From Surviving to Thriving with Manufacturing Automation

November 11, 2015 | American Manufacturing

Marlin Steel invests in manufacturing automation to increase productivity. Marlin Steel is a company that heavily invests in manufacturing automation to increase productivity, reduce waste, and improve employee safety. A while back, Inc. Magazine ranked Marlin Steel among the top 200 fastest-growing private American manufacturers.

Much of Marlin’s recent success can be attributed to the integration of new employee training programs and the adoption of manufacturing automation. Recently, the Robotic Industries Association (RIA) featured Marlin Steel on their robotics.org website in an article titled “How SMEs in the Know Win with Automation.”

The article features not only Marlin’s current success, such as “seven-fold revenue growth since 1998,” it also highlights how Marlin moved from being a near-Dickensian factory that relied on hard, dirty, and dangerous manual labor to becoming a better, safer, and more productive company.

How did Marlin make the change from manual labor to automation, and why? Here’s the story.

The King of the Bagel Baskets

When the company first moved to Baltimore in 1998, Marlin Steel was known as the “King of the Bagel Baskets.” The company relied on manual laborers to make bends in pieces of steel wire to create cheap, commodity bagel baskets for bagel companies across the U.S.

As Drew Greenblatt, Marlin’s company President, states in his interview with the RIA, “we had eight guys whose sole job it was to hand-bend wire. They did about 300 bends an hour for 8 or 10 hours a day. These guys had big right arms from doing the same thing over and over again, sometimes for years. It was mind-numbing work.”

The work was dirty, dangerous, and exhausting. On the old factory floor, injuries were a common occurrence thanks to mishaps with sharp steel wire ends. Some workers were missing fingers, or even eyes because of factory floor accidents. But, production kept chugging along.

Soon enough, however, Marlin was forced to change, or else it would have to close its doors. The invasion of ultra-low-cost commodity bagel baskets from China that were cheaper than the cost of the steel needed to make them, combined with the near-overnight death of the bagel store industry thanks to low-carb diets, left Marlin bereft of customers to sell product to.

If Marlin Steel couldn’t find a new market to sell to, it would eventually become another extinct American manufacturer. Fortunately, inspiration for change was soon to come.

Ensuring Marlin’s Survival by Adopting Manufacturing Automation

While company management was trying to find a way to keep Marlin’s doors open and its workers employed, a fateful call came from a Boeing engineer who was looking for someone to make a load of parts washing baskets for aircraft parts on short notice. Unlike bagel baskets, these new baskets had to meet tight tolerances with consistency.

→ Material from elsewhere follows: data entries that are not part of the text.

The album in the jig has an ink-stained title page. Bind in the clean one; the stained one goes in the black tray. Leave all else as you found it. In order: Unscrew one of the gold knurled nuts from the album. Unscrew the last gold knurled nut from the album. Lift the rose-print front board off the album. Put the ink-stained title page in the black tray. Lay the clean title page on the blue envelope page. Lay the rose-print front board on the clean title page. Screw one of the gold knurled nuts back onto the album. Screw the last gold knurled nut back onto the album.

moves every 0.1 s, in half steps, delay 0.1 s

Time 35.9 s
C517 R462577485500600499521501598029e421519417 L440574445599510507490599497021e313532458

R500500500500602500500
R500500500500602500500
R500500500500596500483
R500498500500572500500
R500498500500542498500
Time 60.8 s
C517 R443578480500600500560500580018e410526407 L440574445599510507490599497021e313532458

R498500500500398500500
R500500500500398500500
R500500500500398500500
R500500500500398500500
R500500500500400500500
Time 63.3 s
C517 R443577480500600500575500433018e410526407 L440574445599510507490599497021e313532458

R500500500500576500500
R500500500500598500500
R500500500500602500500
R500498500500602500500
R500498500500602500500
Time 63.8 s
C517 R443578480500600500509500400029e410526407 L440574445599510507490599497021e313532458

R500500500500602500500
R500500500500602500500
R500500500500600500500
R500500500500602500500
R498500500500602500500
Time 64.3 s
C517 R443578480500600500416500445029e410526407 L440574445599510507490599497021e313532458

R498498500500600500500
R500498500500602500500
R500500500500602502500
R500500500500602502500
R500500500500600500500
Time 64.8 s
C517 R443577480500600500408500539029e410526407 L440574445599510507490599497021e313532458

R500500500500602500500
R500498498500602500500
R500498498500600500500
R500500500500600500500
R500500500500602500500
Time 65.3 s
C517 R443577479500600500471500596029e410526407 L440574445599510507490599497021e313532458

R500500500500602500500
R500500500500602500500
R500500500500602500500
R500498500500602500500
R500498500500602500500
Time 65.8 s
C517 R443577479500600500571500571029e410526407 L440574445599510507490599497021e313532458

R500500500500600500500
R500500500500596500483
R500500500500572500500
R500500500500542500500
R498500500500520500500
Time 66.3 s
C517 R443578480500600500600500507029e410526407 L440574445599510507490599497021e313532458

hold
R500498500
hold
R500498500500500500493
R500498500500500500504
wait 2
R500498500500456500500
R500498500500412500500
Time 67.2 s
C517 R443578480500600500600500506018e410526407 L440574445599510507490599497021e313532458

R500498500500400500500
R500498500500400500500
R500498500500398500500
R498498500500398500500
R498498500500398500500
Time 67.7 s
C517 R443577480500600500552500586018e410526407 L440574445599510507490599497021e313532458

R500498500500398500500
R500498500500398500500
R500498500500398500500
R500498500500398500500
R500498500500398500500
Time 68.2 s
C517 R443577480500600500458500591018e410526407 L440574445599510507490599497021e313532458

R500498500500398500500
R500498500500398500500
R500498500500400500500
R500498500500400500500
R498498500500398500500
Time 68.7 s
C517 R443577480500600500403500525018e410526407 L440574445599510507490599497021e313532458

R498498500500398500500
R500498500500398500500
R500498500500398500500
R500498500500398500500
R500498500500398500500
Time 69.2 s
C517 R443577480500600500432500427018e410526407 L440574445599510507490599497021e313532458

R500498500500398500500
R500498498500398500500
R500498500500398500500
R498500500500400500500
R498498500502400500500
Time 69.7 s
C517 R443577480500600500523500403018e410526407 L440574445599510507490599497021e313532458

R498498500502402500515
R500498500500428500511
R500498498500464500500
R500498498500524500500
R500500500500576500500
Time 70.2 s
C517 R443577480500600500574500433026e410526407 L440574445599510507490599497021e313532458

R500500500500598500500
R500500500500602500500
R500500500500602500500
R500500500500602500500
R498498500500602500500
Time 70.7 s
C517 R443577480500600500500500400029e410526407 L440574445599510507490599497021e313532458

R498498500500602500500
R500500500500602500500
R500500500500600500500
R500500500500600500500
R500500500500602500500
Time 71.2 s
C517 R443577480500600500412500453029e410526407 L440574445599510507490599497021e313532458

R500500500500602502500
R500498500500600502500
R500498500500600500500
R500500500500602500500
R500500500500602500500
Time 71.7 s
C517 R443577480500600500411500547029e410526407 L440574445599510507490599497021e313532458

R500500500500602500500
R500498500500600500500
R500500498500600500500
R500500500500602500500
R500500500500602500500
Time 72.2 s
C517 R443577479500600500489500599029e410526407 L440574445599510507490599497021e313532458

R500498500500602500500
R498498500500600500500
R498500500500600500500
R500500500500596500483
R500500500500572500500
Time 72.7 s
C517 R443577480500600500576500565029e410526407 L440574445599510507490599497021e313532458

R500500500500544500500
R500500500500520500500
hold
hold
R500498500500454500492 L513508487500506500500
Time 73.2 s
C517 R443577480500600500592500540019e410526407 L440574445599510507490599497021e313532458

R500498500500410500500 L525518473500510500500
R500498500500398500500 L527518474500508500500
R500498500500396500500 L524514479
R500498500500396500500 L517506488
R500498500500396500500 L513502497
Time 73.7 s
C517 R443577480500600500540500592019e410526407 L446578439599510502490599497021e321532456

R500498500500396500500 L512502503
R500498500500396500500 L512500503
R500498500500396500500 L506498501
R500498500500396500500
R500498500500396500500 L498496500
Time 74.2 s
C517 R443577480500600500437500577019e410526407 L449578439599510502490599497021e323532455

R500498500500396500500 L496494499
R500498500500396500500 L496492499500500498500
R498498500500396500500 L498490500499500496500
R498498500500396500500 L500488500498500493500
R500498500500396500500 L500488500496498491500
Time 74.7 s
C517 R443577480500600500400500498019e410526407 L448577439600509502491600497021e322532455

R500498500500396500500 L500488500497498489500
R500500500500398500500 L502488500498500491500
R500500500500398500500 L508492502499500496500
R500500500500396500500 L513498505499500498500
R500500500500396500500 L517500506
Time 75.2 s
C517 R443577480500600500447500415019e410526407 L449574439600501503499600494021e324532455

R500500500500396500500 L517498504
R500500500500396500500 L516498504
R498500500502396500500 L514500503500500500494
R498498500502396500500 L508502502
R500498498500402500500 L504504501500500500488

After some trial and error, the order was filled, and Marlin had found a new market segment that valued quality and speed of shipping more than price. However, meeting the demands of this market with consistency would require the company to change from what it once was.

As the challenges of the Boeing job proved, it would be almost impossible to consistently meet the millimeter tolerance requirements of precision industries with manual labor alone. No, Marlin needed the consistent precision that only advanced factory automation could bring.

Soon, Marlin Steel was adding wire bending robots and CNC punch machines to the factory floor. To get the best results from these machines, Marlin also began to invest 5% of its payroll budget into employee training so that workers would know how to use and maintain the machines at peak efficiency.

By doing this, Marlin was able to enter a whole new market, eventually growing sales to seven times what they were in the “King of the Bagel Baskets” era. Although the initial reason for the switch to automation was merely to survive, the change has proven enormously beneficial to the company.

As Greenblatt says in his interview with the RIA, “the alternative was extinction. There’s no future in hand-bending bagel baskets… Every other day, we get a flyer for an auction for a company that’s gone out of business. You either get the best state-of-the-art technology or, ultimately, your company will go away.”

Thanks to investing in state-of-the-art technology, and committing to the training needed to use it to maximum effect, Marlin Steel is a stronger, faster, leaner custom steel wire form manufacturer than ever before.